Cumhurbaşkanı İlham Aliyev’in açılışını yaptığı Foruma; eski cumhurbaşkanları, akademisyenler, gazeteciler, düşünce adamları katıldılar. Benim de kültürlerarası diyalog oturumunda bildiri sunduğum Forum’da, dindarlar arasındaki diyaloğa dikkat çektim. Zira kültürlerarası diyalog ile dinler arası diyaloğun gücü olsaydı bugün dinler arasında hatta aynı dinin mensupları arasında cereyan eden çirkin ve akıl almaz alışkanlıklar devam etmezdi.

Slavyani Üniversitesi Rektörü Kemal Abdullayev’in moderatörlük ettiği toplantıda içtenlikle dinlerin ve kültürlerin dışına çıkıp, dindarlar arası diyalog düşüncesini gündeme getirdim. Ben onbeş yıldır yürüdüğüm düşünce bulvarında dinlerin diyaloğuna, kültürlerin diyaloğuna büyük önem verdim. Verdiğim bu önemi içtenlikle ülkemde, Viyana’da, Saraybosna’da, Tirana’da, Üsküp’te, Bled’de, Astana’da, Brüksel’de, Roma’da, Vatikan’da Tiflis’te, Bakü’de, Nahçıvan’da, Şam’da, Kudüs’te, Sofya’da, Paris’te, Moskova’da, Barselona’da savundum, gündeme getirdim.

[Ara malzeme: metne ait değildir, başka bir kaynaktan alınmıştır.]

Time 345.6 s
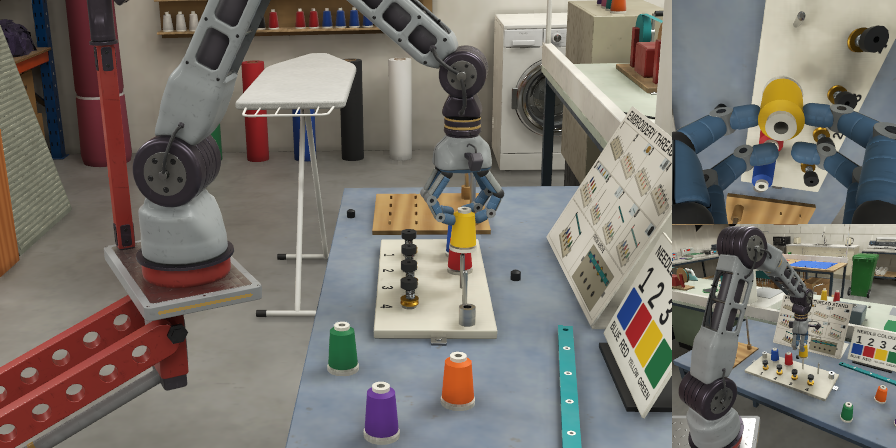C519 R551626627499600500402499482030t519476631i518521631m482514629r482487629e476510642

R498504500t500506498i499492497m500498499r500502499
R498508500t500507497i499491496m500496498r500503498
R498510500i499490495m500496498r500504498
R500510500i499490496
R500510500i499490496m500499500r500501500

Vatikan’da iki defa, İstanbul’da bir defa olmak üzere üç defa ayrı zaman dilimleri içinde Papa Benedictus tarafından kabul edildim, madalyasıyla taltif edildim. Ama şimdi anlıyorum ki; dindarlar arası diyaloğa ihtiyacımız vardır. Bunu Bakü’de itinayla, dikkatle dile getirdim.

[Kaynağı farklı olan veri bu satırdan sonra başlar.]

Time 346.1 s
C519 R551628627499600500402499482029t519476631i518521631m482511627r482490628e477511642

Öte yandan Bakü ziyaretimi fırsat bilerek Kafkas Müslümanları Şeyhülislam Allahşükür Paşazede’yi de ziyaret ettim. Onun da din açısından Kafkas bölgesinde ortaya koyduğu barışı, istikrarı ön plana çıkaran olgun çalışmalarına ayrıca teşekkür ettim. Şeyhülislam Paşazade gerçek anlamda bir Müslüman önder, bir Müslüman alim olarak bizlere insanlık adına örnek bir yol haritası çizmekte olan bir şahsiyettir.

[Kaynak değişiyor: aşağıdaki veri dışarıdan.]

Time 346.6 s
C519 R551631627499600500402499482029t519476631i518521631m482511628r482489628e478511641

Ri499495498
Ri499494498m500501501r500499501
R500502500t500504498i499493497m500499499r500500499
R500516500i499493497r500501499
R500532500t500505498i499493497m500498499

Tabii Azerbaycan deyince bizim ilk aklımıza gelen isimlerden olan kadim dostumuz Prof. Ali Hasanov’u da ziyaret ettim. Onun jeopolitik alanında yeni bir kitabı bugünlerde İstanbul’da yayınlanmak üzere. Kitap yayınlandıktan sonra Prof. Hasanov’u kitabıyla anlatmaya çalışacağım. Azerbaycan siyasetini en iyi bilenlerden biri olarak Prof. Hasanov dünden bugüne ortaya koyduğu felsefi çizgisinde şuurlu, sorumlu Azerbaycan yol haritasının çizgilerinde Haydar Aliyev düşüncesini yaşatanlar arasındadır. Cumhurbaşkanı İlham Aliyev takipçisi olduğu babasının yolunda isabetle yoluna devam ederken bizlere tertiplenen bu hayırlı girişimlerle, Haydar Aliyev felsefesinin ilelebet yaşayacağını da bir defa daha göstermiş bulunmaktadır. Emek sahiplerine bir defa daha teşekkür ederken, yaşayan Haydar Aliyev’i de rahmetle anıyorum.